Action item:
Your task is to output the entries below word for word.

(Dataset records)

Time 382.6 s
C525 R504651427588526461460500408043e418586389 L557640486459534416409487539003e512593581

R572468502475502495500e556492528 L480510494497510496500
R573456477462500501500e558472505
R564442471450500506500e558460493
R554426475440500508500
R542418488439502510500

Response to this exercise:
Time 382.6 s
C525 R504651427588526461460500408043e418586389 L557640486459534416409487539003e512593581

R572468502475502495500e556492528 L480510494497510496500
R573456477462500501500e558472505
R564442471450500506500e558460493
R554426475440500508500
R542418488439502510500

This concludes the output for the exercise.